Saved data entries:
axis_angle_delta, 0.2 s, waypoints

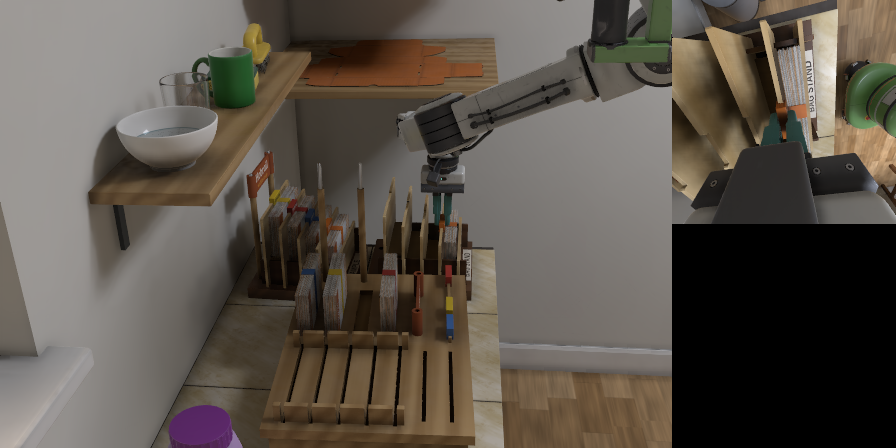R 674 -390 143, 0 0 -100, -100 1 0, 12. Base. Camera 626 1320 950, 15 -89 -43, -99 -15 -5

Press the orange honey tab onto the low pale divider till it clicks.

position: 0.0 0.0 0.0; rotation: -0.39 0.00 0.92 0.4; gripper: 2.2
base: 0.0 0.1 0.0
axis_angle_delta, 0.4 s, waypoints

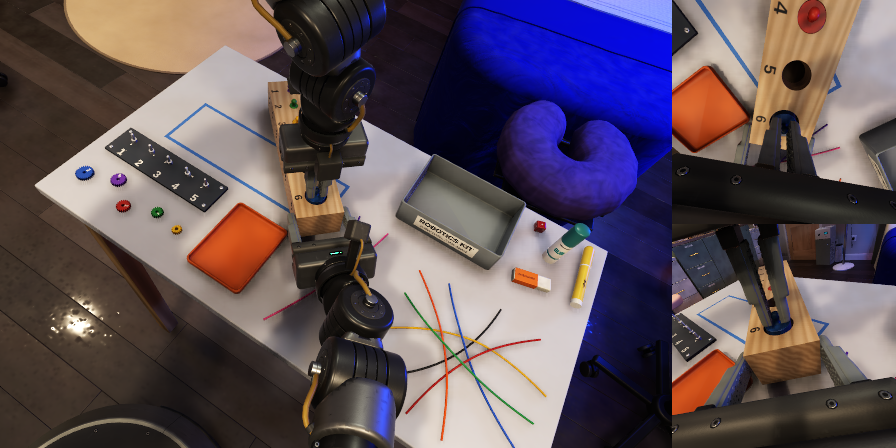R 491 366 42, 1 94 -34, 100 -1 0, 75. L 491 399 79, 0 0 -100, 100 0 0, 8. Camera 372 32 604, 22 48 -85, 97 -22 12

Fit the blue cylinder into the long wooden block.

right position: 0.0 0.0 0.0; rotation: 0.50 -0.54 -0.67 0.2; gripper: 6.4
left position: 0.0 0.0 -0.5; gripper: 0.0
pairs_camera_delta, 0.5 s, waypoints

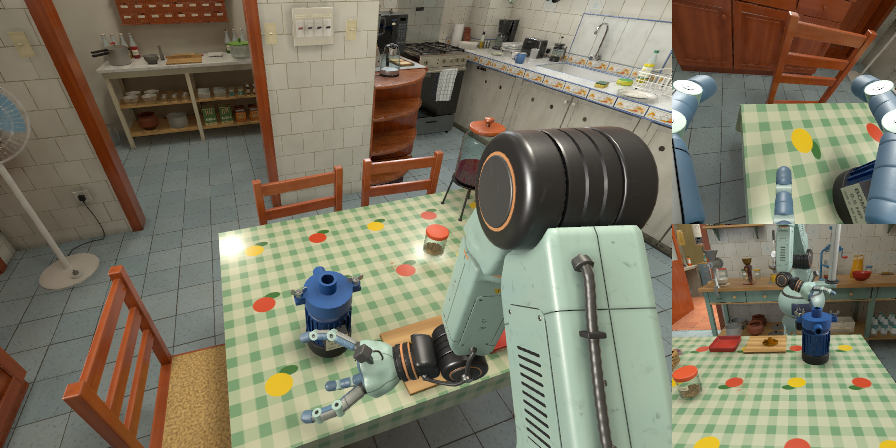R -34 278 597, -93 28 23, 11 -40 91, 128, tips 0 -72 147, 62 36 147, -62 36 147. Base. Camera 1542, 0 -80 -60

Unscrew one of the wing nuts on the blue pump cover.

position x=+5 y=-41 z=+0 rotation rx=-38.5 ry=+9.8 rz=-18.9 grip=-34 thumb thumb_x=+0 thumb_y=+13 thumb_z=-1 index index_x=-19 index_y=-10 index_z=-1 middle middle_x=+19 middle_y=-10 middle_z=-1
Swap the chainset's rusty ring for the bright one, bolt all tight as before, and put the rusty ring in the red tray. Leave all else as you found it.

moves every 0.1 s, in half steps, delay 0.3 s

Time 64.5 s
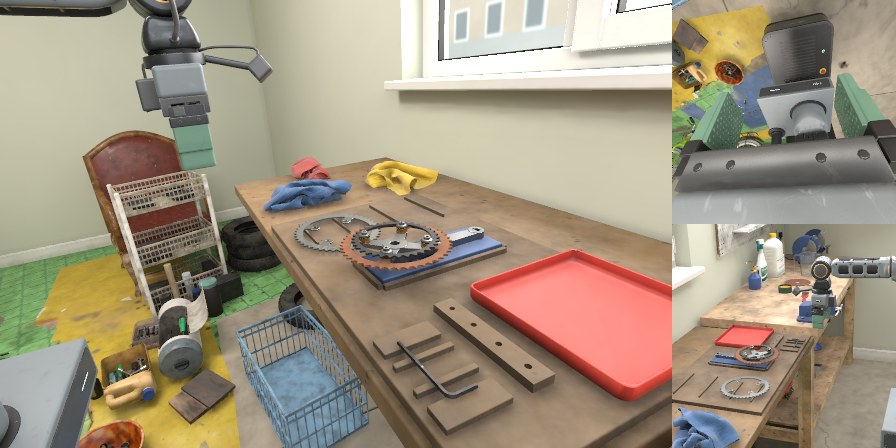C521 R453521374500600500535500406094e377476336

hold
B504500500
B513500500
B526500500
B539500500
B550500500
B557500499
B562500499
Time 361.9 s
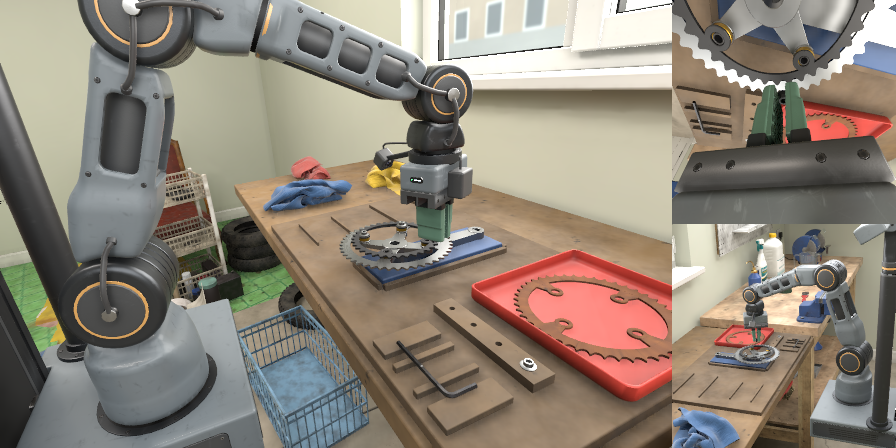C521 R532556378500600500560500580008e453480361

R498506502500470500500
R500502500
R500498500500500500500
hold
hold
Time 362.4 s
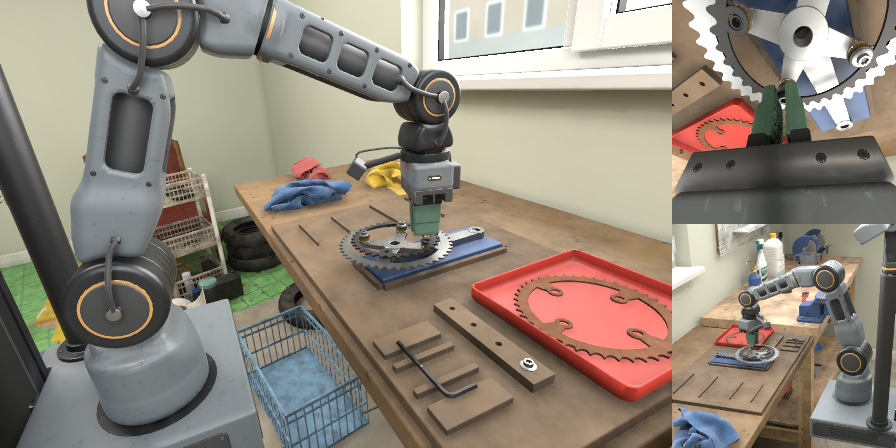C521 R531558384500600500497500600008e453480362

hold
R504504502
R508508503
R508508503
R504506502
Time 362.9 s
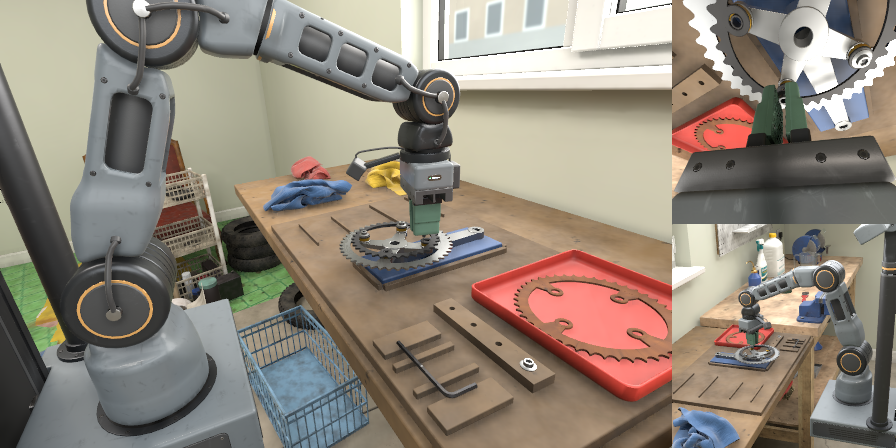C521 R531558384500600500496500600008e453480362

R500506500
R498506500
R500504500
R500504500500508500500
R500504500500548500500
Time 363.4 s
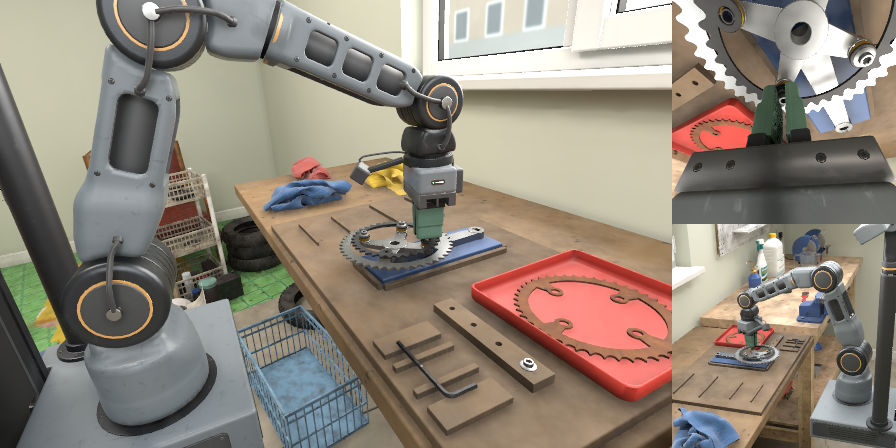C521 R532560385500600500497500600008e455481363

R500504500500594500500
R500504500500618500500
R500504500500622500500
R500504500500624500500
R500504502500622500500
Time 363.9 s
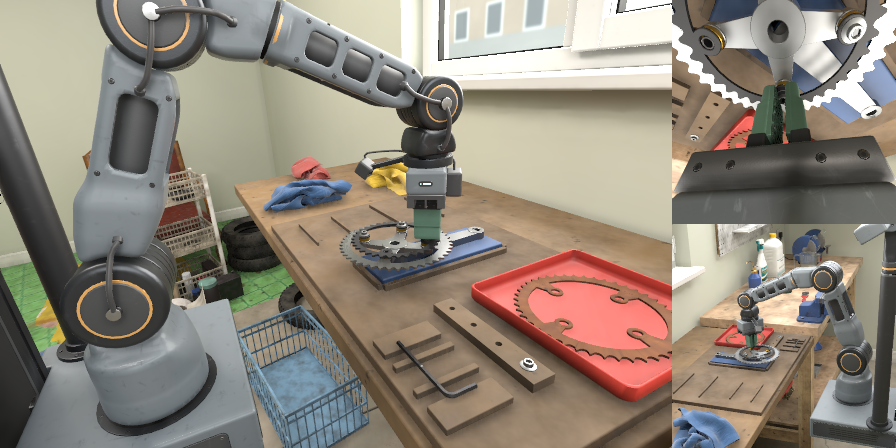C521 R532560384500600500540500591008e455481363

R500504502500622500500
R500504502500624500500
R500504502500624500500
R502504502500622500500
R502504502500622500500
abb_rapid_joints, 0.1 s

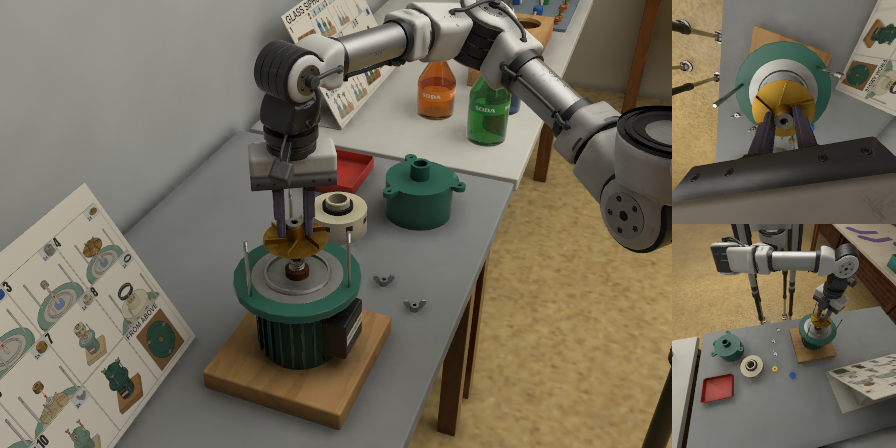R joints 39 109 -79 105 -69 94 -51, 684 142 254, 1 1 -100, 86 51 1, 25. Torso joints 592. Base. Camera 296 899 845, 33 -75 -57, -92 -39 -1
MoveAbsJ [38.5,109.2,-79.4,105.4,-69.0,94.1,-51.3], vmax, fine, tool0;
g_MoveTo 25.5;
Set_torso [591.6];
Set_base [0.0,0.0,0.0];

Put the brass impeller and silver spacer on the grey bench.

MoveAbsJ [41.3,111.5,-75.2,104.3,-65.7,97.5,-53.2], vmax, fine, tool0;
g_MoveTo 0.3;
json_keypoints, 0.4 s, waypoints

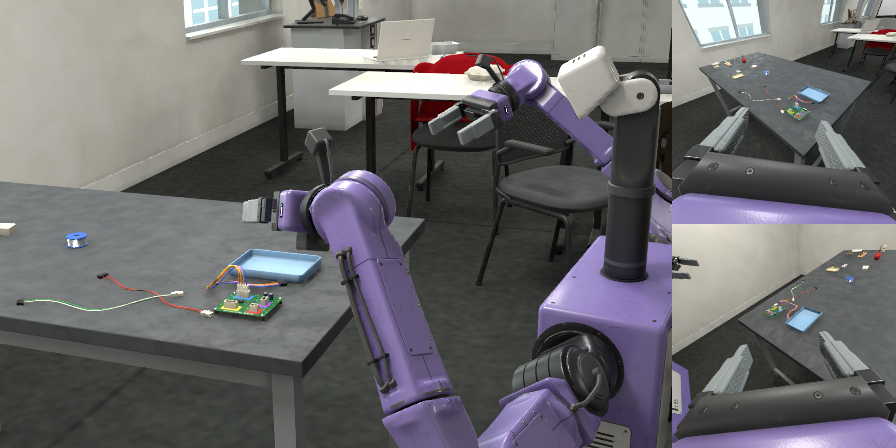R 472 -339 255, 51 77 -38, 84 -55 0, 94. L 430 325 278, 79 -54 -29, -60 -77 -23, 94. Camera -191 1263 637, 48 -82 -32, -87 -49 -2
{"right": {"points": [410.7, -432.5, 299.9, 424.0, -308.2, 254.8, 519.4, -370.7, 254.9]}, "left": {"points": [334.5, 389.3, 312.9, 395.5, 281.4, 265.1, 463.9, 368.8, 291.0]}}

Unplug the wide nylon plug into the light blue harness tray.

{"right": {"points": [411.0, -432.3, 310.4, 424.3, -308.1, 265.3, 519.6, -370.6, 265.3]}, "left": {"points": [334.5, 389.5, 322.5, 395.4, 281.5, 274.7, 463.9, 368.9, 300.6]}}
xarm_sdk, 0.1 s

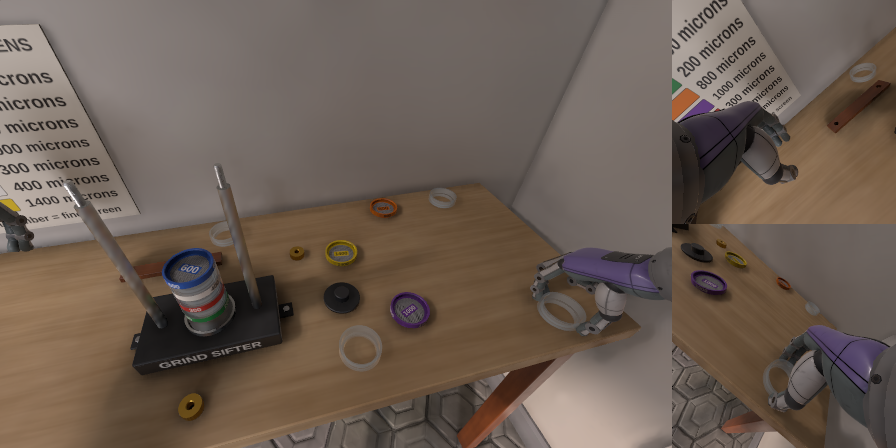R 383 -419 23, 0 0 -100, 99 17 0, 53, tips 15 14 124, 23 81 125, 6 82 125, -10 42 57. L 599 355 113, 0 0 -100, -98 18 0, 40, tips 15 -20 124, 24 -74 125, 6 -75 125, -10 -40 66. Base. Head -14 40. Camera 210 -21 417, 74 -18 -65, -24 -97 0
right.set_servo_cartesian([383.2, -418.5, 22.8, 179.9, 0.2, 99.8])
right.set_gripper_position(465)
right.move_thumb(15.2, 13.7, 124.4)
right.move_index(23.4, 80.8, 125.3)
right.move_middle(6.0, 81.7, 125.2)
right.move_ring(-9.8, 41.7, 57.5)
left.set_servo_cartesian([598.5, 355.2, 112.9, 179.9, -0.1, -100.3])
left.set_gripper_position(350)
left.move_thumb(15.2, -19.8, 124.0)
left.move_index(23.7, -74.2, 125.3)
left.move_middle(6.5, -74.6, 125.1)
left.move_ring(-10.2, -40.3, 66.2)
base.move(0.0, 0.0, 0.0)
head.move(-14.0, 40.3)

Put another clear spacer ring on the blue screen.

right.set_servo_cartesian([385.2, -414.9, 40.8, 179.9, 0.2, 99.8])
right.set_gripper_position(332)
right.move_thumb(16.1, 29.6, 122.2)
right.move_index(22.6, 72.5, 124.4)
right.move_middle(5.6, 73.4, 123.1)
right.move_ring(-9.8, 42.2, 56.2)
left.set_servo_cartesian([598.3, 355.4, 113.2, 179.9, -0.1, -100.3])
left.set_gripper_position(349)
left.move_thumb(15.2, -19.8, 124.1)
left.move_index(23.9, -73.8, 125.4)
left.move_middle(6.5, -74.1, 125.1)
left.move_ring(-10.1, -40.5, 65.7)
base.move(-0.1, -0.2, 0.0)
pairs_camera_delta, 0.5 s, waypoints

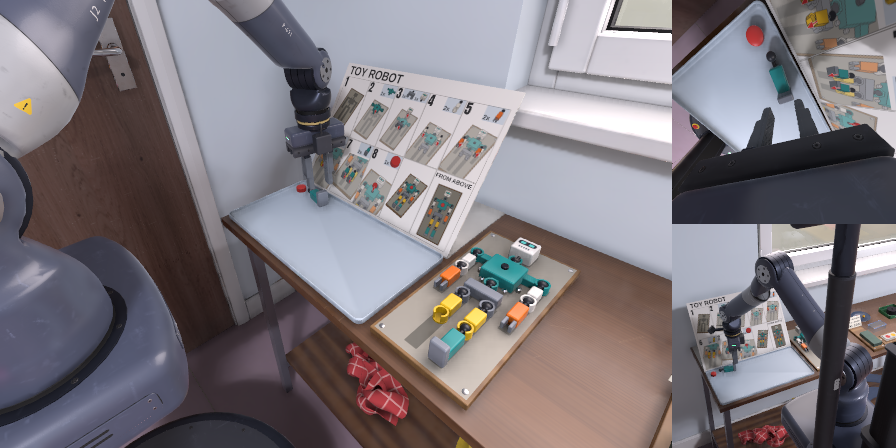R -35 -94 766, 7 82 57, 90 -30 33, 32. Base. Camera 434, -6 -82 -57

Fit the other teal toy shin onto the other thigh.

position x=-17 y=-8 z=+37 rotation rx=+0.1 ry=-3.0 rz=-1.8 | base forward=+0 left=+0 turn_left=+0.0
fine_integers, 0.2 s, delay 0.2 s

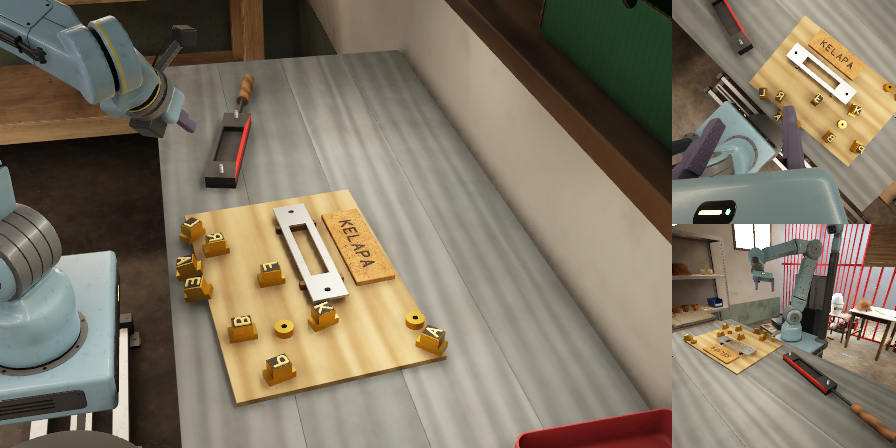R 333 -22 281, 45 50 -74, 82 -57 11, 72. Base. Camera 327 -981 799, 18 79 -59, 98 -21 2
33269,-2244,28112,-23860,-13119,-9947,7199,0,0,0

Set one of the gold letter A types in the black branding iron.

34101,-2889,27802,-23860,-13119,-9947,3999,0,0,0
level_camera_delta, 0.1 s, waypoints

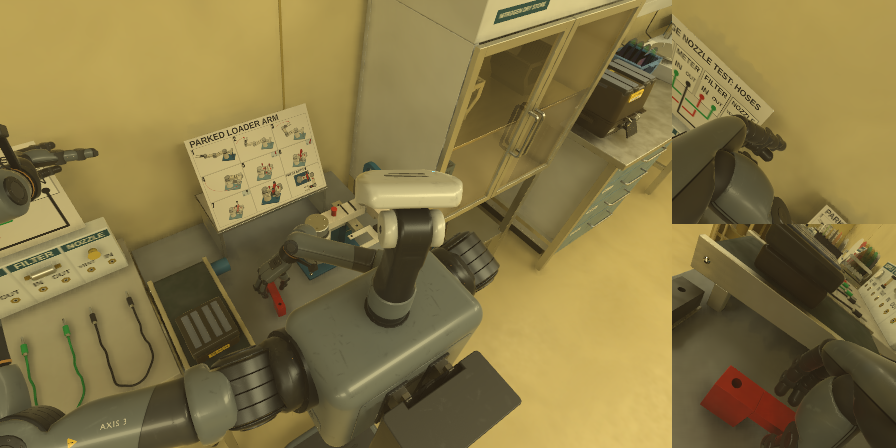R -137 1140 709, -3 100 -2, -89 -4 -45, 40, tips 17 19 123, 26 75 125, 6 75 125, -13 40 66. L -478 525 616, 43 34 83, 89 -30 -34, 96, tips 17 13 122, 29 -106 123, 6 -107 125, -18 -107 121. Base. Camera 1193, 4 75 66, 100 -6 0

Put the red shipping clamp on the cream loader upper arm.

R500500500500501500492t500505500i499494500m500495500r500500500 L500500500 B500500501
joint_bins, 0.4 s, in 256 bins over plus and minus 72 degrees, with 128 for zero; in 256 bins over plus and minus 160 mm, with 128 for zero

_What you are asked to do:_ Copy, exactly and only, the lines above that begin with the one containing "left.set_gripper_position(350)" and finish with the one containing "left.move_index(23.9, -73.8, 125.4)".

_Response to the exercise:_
left.set_gripper_position(350)
left.move_thumb(15.2, -19.8, 124.0)
left.move_index(23.7, -74.2, 125.3)
left.move_middle(6.5, -74.6, 125.1)
left.move_ring(-10.2, -40.3, 66.2)
base.move(0.0, 0.0, 0.0)
head.move(-14.0, 40.3)

Put another clear spacer ring on the blue screen.

right.set_servo_cartesian([385.2, -414.9, 40.8, 179.9, 0.2, 99.8])
right.set_gripper_position(332)
right.move_thumb(16.1, 29.6, 122.2)
right.move_index(22.6, 72.5, 124.4)
right.move_middle(5.6, 73.4, 123.1)
right.move_ring(-9.8, 42.2, 56.2)
left.set_servo_cartesian([598.3, 355.4, 113.2, 179.9, -0.1, -100.3])
left.set_gripper_position(349)
left.move_thumb(15.2, -19.8, 124.1)
left.move_index(23.9, -73.8, 125.4)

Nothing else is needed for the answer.